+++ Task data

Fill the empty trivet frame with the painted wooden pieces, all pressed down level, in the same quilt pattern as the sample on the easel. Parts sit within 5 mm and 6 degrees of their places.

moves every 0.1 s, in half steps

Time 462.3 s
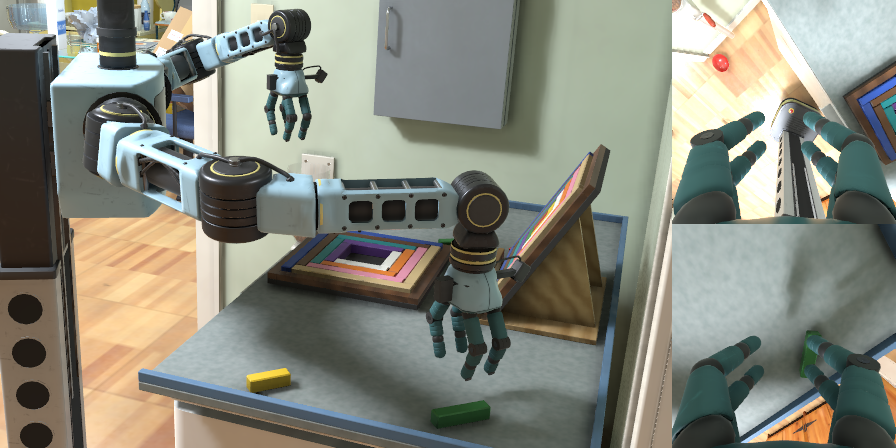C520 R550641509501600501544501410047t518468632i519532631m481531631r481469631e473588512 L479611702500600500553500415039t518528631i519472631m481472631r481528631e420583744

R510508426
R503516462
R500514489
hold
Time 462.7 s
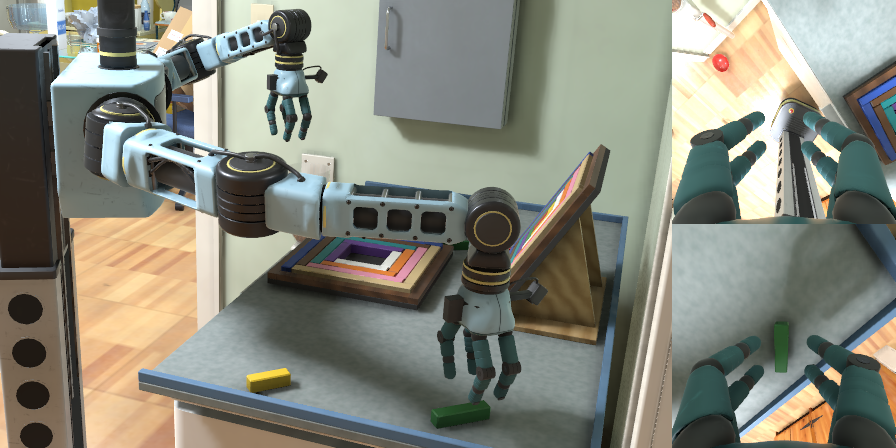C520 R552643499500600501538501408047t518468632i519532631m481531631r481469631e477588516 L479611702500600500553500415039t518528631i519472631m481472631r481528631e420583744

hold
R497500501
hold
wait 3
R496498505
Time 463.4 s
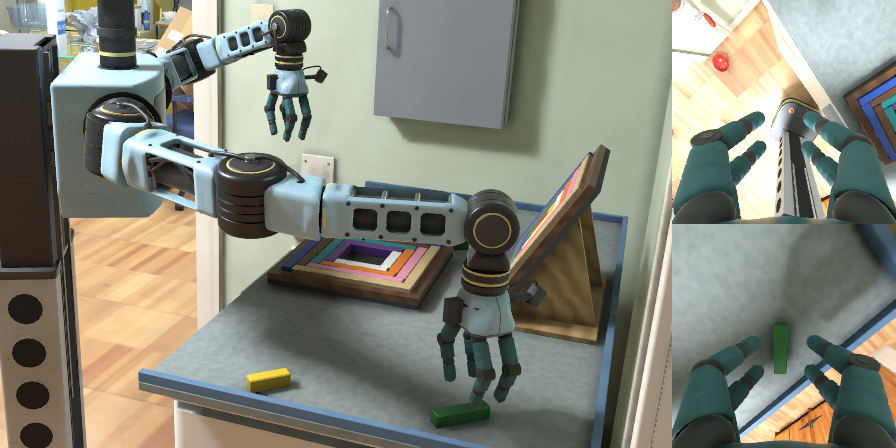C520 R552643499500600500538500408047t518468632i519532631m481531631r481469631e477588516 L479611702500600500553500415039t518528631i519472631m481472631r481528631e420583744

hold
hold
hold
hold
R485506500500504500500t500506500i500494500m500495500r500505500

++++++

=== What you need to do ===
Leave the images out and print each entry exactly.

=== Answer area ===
Fill the empty trivet frame with the painted wooden pieces, all pressed down level, in the same quilt pattern as the sample on the easel. Parts sit within 5 mm and 6 degrees of their places.

moves every 0.1 s, in half steps

Time 462.3 s
C520 R550641509501600501544501410047t518468632i519532631m481531631r481469631e473588512 L479611702500600500553500415039t518528631i519472631m481472631r481528631e420583744

R510508426
R503516462
R500514489
hold
Time 462.7 s
C520 R552643499500600501538501408047t518468632i519532631m481531631r481469631e477588516 L479611702500600500553500415039t518528631i519472631m481472631r481528631e420583744

hold
R497500501
hold
wait 3
R496498505
Time 463.4 s
C520 R552643499500600500538500408047t518468632i519532631m481531631r481469631e477588516 L479611702500600500553500415039t518528631i519472631m481472631r481528631e420583744

hold
hold
hold
hold
R485506500500504500500t500506500i500494500m500495500r500505500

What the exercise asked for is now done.